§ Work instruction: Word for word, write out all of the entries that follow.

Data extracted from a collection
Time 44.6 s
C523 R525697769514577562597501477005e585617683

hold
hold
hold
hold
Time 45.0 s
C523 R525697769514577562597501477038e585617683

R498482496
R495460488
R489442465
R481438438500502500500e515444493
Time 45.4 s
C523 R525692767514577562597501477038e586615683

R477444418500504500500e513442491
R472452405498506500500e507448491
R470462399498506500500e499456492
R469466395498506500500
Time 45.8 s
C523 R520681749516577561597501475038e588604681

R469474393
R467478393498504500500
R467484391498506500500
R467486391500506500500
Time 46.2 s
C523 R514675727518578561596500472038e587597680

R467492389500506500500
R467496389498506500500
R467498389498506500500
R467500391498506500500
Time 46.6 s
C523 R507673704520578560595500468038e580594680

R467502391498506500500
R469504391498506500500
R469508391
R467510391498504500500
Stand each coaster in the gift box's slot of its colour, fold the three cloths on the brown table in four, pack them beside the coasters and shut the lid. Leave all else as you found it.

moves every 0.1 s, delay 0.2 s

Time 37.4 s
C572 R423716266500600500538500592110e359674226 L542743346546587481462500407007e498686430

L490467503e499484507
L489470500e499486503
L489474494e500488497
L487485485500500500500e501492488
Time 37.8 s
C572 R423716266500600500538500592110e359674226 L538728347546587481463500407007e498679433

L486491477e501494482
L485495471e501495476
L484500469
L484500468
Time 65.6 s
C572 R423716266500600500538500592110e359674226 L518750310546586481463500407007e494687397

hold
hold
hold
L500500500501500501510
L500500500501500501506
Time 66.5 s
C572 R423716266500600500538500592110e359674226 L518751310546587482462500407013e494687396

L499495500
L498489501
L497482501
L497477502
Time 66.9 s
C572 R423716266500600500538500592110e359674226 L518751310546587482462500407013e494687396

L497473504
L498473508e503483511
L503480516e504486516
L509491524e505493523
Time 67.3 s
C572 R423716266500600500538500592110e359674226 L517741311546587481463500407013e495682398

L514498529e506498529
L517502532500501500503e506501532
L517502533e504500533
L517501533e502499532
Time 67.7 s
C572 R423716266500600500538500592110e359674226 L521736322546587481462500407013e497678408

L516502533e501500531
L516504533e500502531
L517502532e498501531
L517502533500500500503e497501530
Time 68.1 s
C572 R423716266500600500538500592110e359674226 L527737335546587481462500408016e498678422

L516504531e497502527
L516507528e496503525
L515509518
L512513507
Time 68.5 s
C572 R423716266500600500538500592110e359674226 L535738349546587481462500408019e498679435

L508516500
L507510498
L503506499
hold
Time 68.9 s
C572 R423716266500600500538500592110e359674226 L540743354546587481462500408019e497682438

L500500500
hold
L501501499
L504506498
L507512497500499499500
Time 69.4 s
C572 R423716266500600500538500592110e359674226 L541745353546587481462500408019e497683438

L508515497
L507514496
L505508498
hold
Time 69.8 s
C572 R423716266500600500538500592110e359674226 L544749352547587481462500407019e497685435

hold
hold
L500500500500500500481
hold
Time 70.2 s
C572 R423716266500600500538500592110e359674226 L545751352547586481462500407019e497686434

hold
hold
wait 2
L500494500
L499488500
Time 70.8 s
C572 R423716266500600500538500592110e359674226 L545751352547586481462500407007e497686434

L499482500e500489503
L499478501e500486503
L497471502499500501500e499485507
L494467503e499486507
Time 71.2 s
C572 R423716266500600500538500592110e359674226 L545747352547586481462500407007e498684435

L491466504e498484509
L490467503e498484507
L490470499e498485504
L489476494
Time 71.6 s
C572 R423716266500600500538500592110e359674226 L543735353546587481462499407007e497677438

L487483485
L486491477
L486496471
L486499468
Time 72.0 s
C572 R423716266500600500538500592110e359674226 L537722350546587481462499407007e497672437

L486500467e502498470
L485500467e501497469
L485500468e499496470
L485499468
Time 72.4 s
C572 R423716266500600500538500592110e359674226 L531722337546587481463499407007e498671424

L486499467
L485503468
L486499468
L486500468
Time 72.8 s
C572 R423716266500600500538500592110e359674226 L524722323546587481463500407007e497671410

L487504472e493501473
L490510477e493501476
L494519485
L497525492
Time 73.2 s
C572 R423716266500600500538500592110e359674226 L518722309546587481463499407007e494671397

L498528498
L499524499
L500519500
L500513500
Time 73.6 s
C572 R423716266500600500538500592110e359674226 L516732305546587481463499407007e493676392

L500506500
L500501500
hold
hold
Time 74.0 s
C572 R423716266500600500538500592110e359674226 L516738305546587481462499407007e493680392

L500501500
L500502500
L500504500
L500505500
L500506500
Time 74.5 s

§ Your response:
Time 44.6 s
C523 R525697769514577562597501477005e585617683

hold
hold
hold
hold
Time 45.0 s
C523 R525697769514577562597501477038e585617683

R498482496
R495460488
R489442465
R481438438500502500500e515444493
Time 45.4 s
C523 R525692767514577562597501477038e586615683

R477444418500504500500e513442491
R472452405498506500500e507448491
R470462399498506500500e499456492
R469466395498506500500
Time 45.8 s
C523 R520681749516577561597501475038e588604681

R469474393
R467478393498504500500
R467484391498506500500
R467486391500506500500
Time 46.2 s
C523 R514675727518578561596500472038e587597680

R467492389500506500500
R467496389498506500500
R467498389498506500500
R467500391498506500500
Time 46.6 s
C523 R507673704520578560595500468038e580594680

R467502391498506500500
R469504391498506500500
R469508391
R467510391498504500500
Stand each coaster in the gift box's slot of its colour, fold the three cloths on the brown table in four, pack them beside the coasters and shut the lid. Leave all else as you found it.

moves every 0.1 s, delay 0.2 s

Time 37.4 s
C572 R423716266500600500538500592110e359674226 L542743346546587481462500407007e498686430

L490467503e499484507
L489470500e499486503
L489474494e500488497
L487485485500500500500e501492488
Time 37.8 s
C572 R423716266500600500538500592110e359674226 L538728347546587481463500407007e498679433

L486491477e501494482
L485495471e501495476
L484500469
L484500468
Time 65.6 s
C572 R423716266500600500538500592110e359674226 L518750310546586481463500407007e494687397

hold
hold
hold
L500500500501500501510
L500500500501500501506
Time 66.5 s
C572 R423716266500600500538500592110e359674226 L518751310546587482462500407013e494687396

L499495500
L498489501
L497482501
L497477502
Time 66.9 s
C572 R423716266500600500538500592110e359674226 L518751310546587482462500407013e494687396

L497473504
L498473508e503483511
L503480516e504486516
L509491524e505493523
Time 67.3 s
C572 R423716266500600500538500592110e359674226 L517741311546587481463500407013e495682398

L514498529e506498529
L517502532500501500503e506501532
L517502533e504500533
L517501533e502499532
Time 67.7 s
C572 R423716266500600500538500592110e359674226 L521736322546587481462500407013e497678408

L516502533e501500531
L516504533e500502531
L517502532e498501531
L517502533500500500503e497501530
Time 68.1 s
C572 R423716266500600500538500592110e359674226 L527737335546587481462500408016e498678422

L516504531e497502527
L516507528e496503525
L515509518
L512513507
Time 68.5 s
C572 R423716266500600500538500592110e359674226 L535738349546587481462500408019e498679435

L508516500
L507510498
L503506499
hold
Time 68.9 s
C572 R423716266500600500538500592110e359674226 L540743354546587481462500408019e497682438

L500500500
hold
L501501499
L504506498
L507512497500499499500
Time 69.4 s
C572 R423716266500600500538500592110e359674226 L541745353546587481462500408019e497683438

L508515497
L507514496
L505508498
hold
Time 69.8 s
C572 R423716266500600500538500592110e359674226 L544749352547587481462500407019e497685435

hold
hold
L500500500500500500481
hold
Time 70.2 s
C572 R423716266500600500538500592110e359674226 L545751352547586481462500407019e497686434

hold
hold
wait 2
L500494500
L499488500
Time 70.8 s
C572 R423716266500600500538500592110e359674226 L545751352547586481462500407007e497686434

L499482500e500489503
L499478501e500486503
L497471502499500501500e499485507
L494467503e499486507
Time 71.2 s
C572 R423716266500600500538500592110e359674226 L545747352547586481462500407007e498684435

L491466504e498484509
L490467503e498484507
L490470499e498485504
L489476494
Time 71.6 s
C572 R423716266500600500538500592110e359674226 L543735353546587481462499407007e497677438

L487483485
L486491477
L486496471
L486499468
Time 72.0 s
C572 R423716266500600500538500592110e359674226 L537722350546587481462499407007e497672437

L486500467e502498470
L485500467e501497469
L485500468e499496470
L485499468
Time 72.4 s
C572 R423716266500600500538500592110e359674226 L531722337546587481463499407007e498671424

L486499467
L485503468
L486499468
L486500468
Time 72.8 s
C572 R423716266500600500538500592110e359674226 L524722323546587481463500407007e497671410

L487504472e493501473
L490510477e493501476
L494519485
L497525492
Time 73.2 s
C572 R423716266500600500538500592110e359674226 L518722309546587481463499407007e494671397

L498528498
L499524499
L500519500
L500513500
Time 73.6 s
C572 R423716266500600500538500592110e359674226 L516732305546587481463499407007e493676392

L500506500
L500501500
hold
hold
Time 74.0 s
C572 R423716266500600500538500592110e359674226 L516738305546587481462499407007e493680392

L500501500
L500502500
L500504500
L500505500
L500506500
Time 74.5 s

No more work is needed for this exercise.